The Association of BellTel Retirees has added its voice to the important effort to crack down on pension fiduciaries’ conflicts of interest. In a letter to the U.S. Department of Labor (DOL), the Association has thrown its support behind an effort to tighten rules on those who serve as fiduciaries, to ensure they are obligated to put the best interests of clients ahead of their own profits.
The White House Council of Economic Advisers determined that conflicts of interest among investment advisors directly lead to about 1 percentage point in annual losses for retirement savers, costing about $17 billion per year. The Council also calculates that an individual could lose an astonishing 25 percent of his or her savings over the course of 35 years.
“We believe that those entrusted with a fiduciary responsibility should owe the highest debt of trust and confidence to the principal they represent and no other,” BellTel President and Executive Director John Brennan and Board Chairman Jack C. Cohen wrote to the Department of Labor. “Fiduciaries cannot serve two masters, and given significant transgressions, especially against older savers, the only way retirees can have greater certainty is with a new and more stringent standard and set of rules proposed by the DOL for investment managers and advisors.”
Financial managers with control over retirement savings are often paid fees and commissions to steer clients’ money into certain funds or investment vehicles. Currently, they operate under an uncertain patchwork of regulations and disclosure requirements. In many instances, managers do not have to tell clients they are also being paid by the investment funds to which they steer the assets.
“(Financial advisers) can get paid a lot more money to sell one product over another and there’s just a ton of conflicts of interest and a lot of hidden fees,” Ron Rhoades, a professor of finance at Western Kentucky University, told Bloomberg News. “Having a conflict of interest is a breach of fiduciary duty. You have to cure that breach.”
The Association urged the DOL to adopt a set of proposals that would increase transparency and expand the number of investment managers bound by strict conflict of interest rules. Those subject to the tougher conflict of interest regulations are required to always prioritize the interests of clients over their own profits.
Just as importantly, Mr. Brennan and Mr. Cohen tied the need to tighten rules on fiduciaries to the actions taken by Verizon when it transferred some $8.5 billion in assets from 41,000 retirees to a third-party insurance entity without consulting or informing the retirees themselves. This is precisely the type of occurrence that the Employee Retirement Income Security Act (ERISA) is meant to guard against.
“We are gravely concerned with fiduciaries that unilaterally and significantly alter the way that earned defined benefit pensions are managed and administered,” they wrote.
Was the action of Verizon as fiduciary proper in the case of 41,000 retirees, transferring $7.5 billion in retiree pension assets, plus another $1 billion for expanses to Prudential?
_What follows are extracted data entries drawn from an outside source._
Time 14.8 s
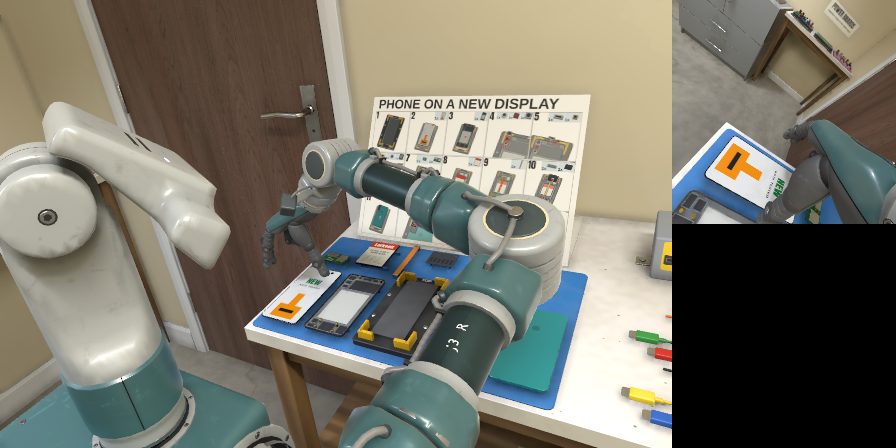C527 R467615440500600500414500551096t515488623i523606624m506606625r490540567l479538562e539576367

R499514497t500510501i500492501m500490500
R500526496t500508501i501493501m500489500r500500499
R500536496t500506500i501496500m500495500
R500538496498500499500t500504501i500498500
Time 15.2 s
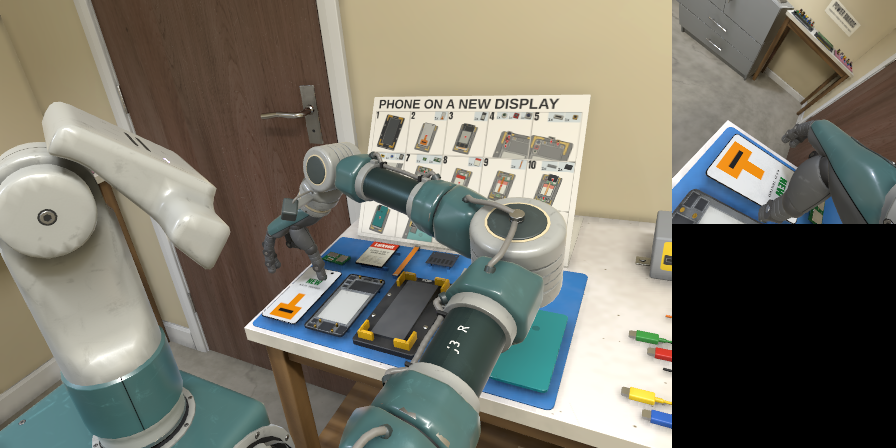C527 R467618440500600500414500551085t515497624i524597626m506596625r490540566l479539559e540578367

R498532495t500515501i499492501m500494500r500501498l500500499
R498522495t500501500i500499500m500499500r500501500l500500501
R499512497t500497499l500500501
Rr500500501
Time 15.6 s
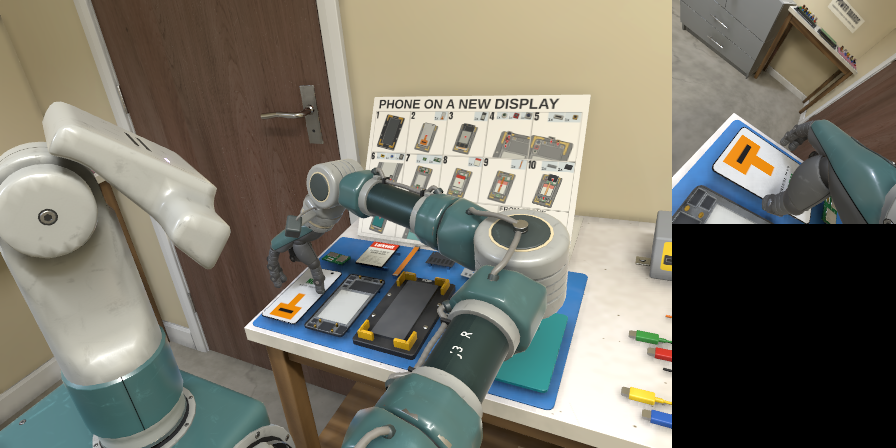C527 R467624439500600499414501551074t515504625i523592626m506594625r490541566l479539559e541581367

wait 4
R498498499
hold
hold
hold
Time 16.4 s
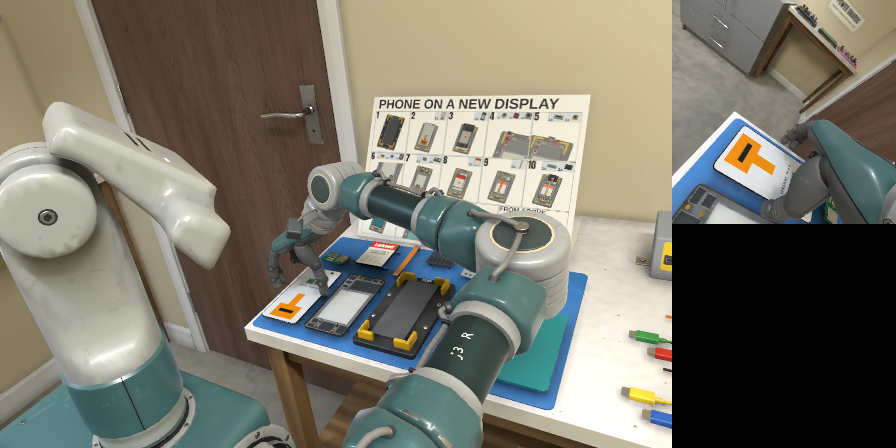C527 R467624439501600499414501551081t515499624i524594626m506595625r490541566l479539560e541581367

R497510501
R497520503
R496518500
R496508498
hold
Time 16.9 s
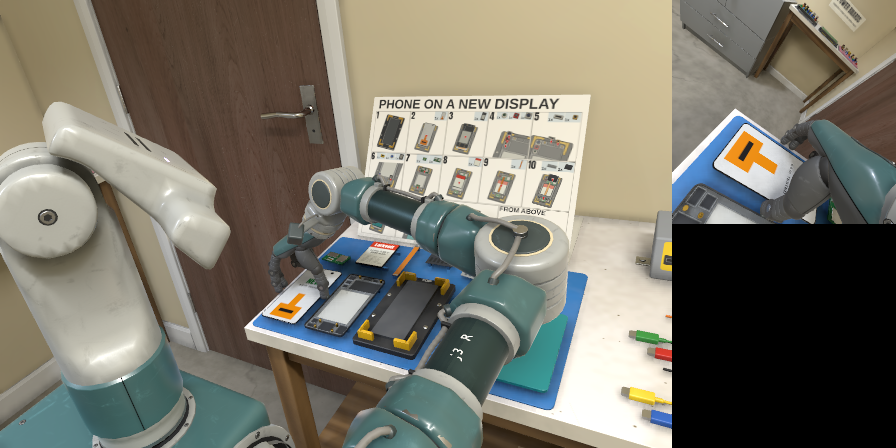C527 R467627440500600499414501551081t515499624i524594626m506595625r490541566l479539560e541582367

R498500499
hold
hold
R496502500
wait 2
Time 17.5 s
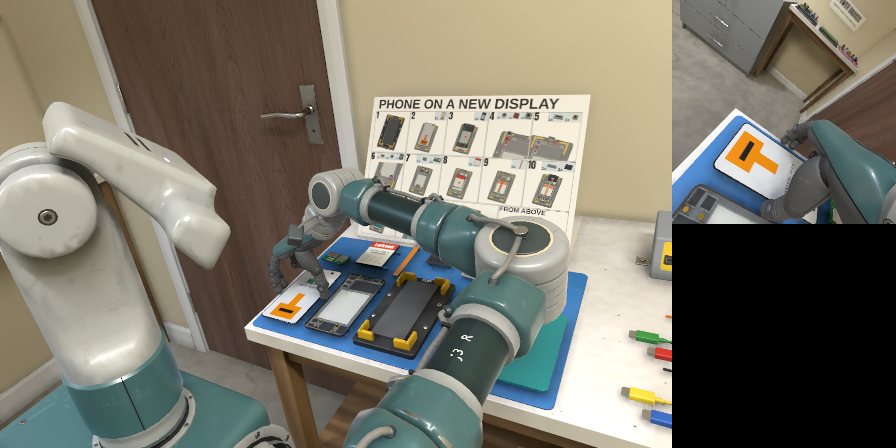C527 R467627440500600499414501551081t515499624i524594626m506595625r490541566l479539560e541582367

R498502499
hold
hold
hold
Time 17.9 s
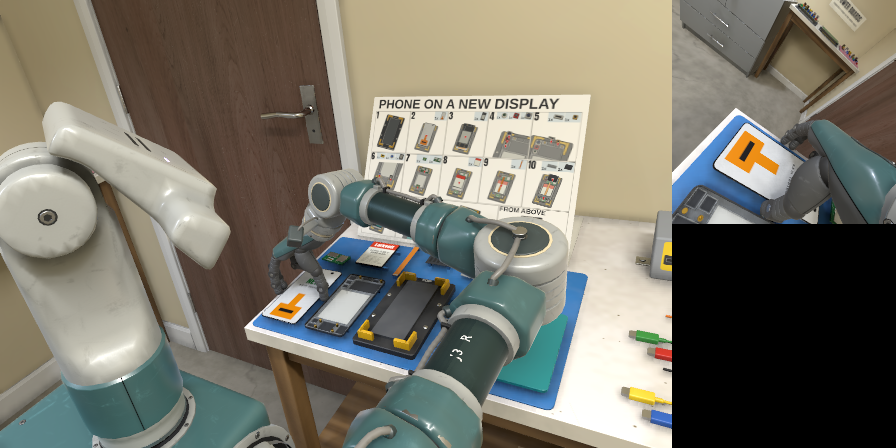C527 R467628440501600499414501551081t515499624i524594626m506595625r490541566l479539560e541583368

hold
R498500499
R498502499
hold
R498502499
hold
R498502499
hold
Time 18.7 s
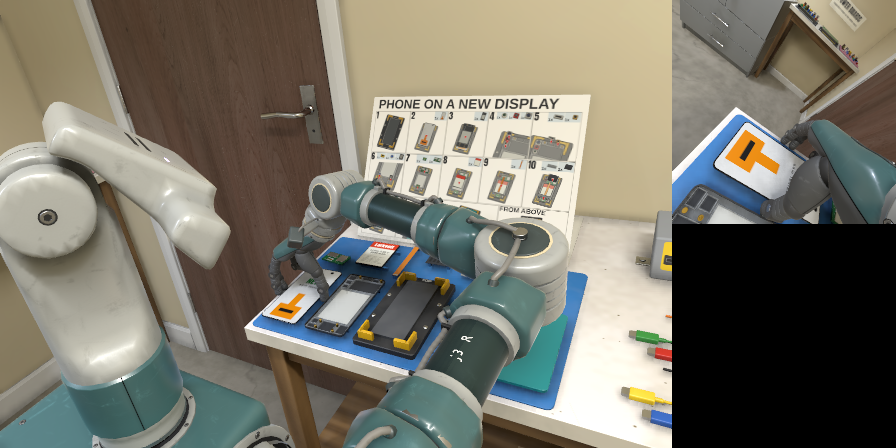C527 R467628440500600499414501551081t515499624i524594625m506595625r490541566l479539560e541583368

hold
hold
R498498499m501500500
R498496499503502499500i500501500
How might that impact the remaining tens of thousands of retirees, including the many retired union members and others still under the Verizon pension umbrella? In what ways does that transfer negatively impact their future and the future of their families?
As the federal agency considers tougher rules on how fiduciaries make decisions about retirement assets, the 41,000 retiree pensions that were transferred are now subject to far-less stringent and consistent rules than they enjoyed under ERISA and the Pension Benefit Guaranty Corporation.
The Association is currently pursuing litigation against Verizon, Pundt v. Verizon, over this action and the U.S. Supreme Court is now considering hearing the case.
What all this reflects is that your Association is actively advocating on your behalf with not one, but all three branches of the federal government: The Executive, Judiciary and Legislative. These issues are all of pressing importance to all retirees and we will remain forefront of fighting to protect, preserve and defend your retirement benefits.